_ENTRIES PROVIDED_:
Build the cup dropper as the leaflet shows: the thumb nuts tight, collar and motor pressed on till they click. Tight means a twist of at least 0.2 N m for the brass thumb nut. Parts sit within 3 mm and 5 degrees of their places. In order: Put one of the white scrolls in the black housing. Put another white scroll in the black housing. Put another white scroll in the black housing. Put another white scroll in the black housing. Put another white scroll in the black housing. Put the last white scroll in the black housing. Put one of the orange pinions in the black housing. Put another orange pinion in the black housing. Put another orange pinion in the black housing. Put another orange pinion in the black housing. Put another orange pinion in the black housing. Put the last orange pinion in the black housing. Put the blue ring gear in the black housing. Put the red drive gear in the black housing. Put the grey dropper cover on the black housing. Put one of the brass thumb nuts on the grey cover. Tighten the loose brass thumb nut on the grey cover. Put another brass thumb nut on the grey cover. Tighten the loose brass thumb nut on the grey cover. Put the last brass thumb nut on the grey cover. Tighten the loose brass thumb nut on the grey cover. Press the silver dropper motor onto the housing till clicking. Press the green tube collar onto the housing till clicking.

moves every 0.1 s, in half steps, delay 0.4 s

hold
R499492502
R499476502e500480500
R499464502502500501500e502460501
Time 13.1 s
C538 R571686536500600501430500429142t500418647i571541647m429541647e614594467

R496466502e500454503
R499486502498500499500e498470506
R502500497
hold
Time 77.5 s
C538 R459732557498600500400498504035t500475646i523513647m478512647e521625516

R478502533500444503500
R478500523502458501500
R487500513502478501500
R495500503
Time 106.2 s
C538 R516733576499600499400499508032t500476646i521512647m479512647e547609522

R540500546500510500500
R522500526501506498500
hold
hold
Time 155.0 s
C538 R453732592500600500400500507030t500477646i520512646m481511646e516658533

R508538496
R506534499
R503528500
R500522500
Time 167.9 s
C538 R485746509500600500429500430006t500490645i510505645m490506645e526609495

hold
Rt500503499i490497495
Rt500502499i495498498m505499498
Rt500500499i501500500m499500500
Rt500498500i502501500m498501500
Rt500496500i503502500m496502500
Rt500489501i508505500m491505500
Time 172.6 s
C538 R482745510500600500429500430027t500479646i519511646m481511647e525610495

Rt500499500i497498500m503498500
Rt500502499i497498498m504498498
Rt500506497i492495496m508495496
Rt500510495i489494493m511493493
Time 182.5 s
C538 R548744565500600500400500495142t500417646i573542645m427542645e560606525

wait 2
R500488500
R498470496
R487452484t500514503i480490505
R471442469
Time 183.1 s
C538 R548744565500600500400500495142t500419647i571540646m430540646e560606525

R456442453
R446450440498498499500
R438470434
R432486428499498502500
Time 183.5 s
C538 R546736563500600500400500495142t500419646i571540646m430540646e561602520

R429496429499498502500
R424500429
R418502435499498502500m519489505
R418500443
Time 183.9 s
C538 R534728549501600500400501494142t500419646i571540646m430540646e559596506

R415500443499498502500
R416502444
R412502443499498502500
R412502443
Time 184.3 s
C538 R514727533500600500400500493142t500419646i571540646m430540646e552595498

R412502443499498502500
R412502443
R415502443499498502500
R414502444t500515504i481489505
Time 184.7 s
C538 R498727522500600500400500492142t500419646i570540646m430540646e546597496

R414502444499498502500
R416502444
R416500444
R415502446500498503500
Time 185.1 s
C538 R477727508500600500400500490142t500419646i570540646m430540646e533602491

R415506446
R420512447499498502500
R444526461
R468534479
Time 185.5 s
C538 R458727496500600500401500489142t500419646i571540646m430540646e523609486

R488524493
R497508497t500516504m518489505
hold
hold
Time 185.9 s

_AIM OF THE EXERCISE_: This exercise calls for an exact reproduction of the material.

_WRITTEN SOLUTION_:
Build the cup dropper as the leaflet shows: the thumb nuts tight, collar and motor pressed on till they click. Tight means a twist of at least 0.2 N m for the brass thumb nut. Parts sit within 3 mm and 5 degrees of their places. In order: Put one of the white scrolls in the black housing. Put another white scroll in the black housing. Put another white scroll in the black housing. Put another white scroll in the black housing. Put another white scroll in the black housing. Put the last white scroll in the black housing. Put one of the orange pinions in the black housing. Put another orange pinion in the black housing. Put another orange pinion in the black housing. Put another orange pinion in the black housing. Put another orange pinion in the black housing. Put the last orange pinion in the black housing. Put the blue ring gear in the black housing. Put the red drive gear in the black housing. Put the grey dropper cover on the black housing. Put one of the brass thumb nuts on the grey cover. Tighten the loose brass thumb nut on the grey cover. Put another brass thumb nut on the grey cover. Tighten the loose brass thumb nut on the grey cover. Put the last brass thumb nut on the grey cover. Tighten the loose brass thumb nut on the grey cover. Press the silver dropper motor onto the housing till clicking. Press the green tube collar onto the housing till clicking.

moves every 0.1 s, in half steps, delay 0.4 s

hold
R499492502
R499476502e500480500
R499464502502500501500e502460501
Time 13.1 s
C538 R571686536500600501430500429142t500418647i571541647m429541647e614594467

R496466502e500454503
R499486502498500499500e498470506
R502500497
hold
Time 77.5 s
C538 R459732557498600500400498504035t500475646i523513647m478512647e521625516

R478502533500444503500
R478500523502458501500
R487500513502478501500
R495500503
Time 106.2 s
C538 R516733576499600499400499508032t500476646i521512647m479512647e547609522

R540500546500510500500
R522500526501506498500
hold
hold
Time 155.0 s
C538 R453732592500600500400500507030t500477646i520512646m481511646e516658533

R508538496
R506534499
R503528500
R500522500
Time 167.9 s
C538 R485746509500600500429500430006t500490645i510505645m490506645e526609495

hold
Rt500503499i490497495
Rt500502499i495498498m505499498
Rt500500499i501500500m499500500
Rt500498500i502501500m498501500
Rt500496500i503502500m496502500
Rt500489501i508505500m491505500
Time 172.6 s
C538 R482745510500600500429500430027t500479646i519511646m481511647e525610495

Rt500499500i497498500m503498500
Rt500502499i497498498m504498498
Rt500506497i492495496m508495496
Rt500510495i489494493m511493493
Time 182.5 s
C538 R548744565500600500400500495142t500417646i573542645m427542645e560606525

wait 2
R500488500
R498470496
R487452484t500514503i480490505
R471442469
Time 183.1 s
C538 R548744565500600500400500495142t500419647i571540646m430540646e560606525

R456442453
R446450440498498499500
R438470434
R432486428499498502500
Time 183.5 s
C538 R546736563500600500400500495142t500419646i571540646m430540646e561602520

R429496429499498502500
R424500429
R418502435499498502500m519489505
R418500443
Time 183.9 s
C538 R534728549501600500400501494142t500419646i571540646m430540646e559596506

R415500443499498502500
R416502444
R412502443499498502500
R412502443
Time 184.3 s
C538 R514727533500600500400500493142t500419646i571540646m430540646e552595498

R412502443499498502500
R412502443
R415502443499498502500
R414502444t500515504i481489505
Time 184.7 s
C538 R498727522500600500400500492142t500419646i570540646m430540646e546597496

R414502444499498502500
R416502444
R416500444
R415502446500498503500
Time 185.1 s
C538 R477727508500600500400500490142t500419646i570540646m430540646e533602491

R415506446
R420512447499498502500
R444526461
R468534479
Time 185.5 s
C538 R458727496500600500401500489142t500419646i571540646m430540646e523609486

R488524493
R497508497t500516504m518489505
hold
hold
Time 185.9 s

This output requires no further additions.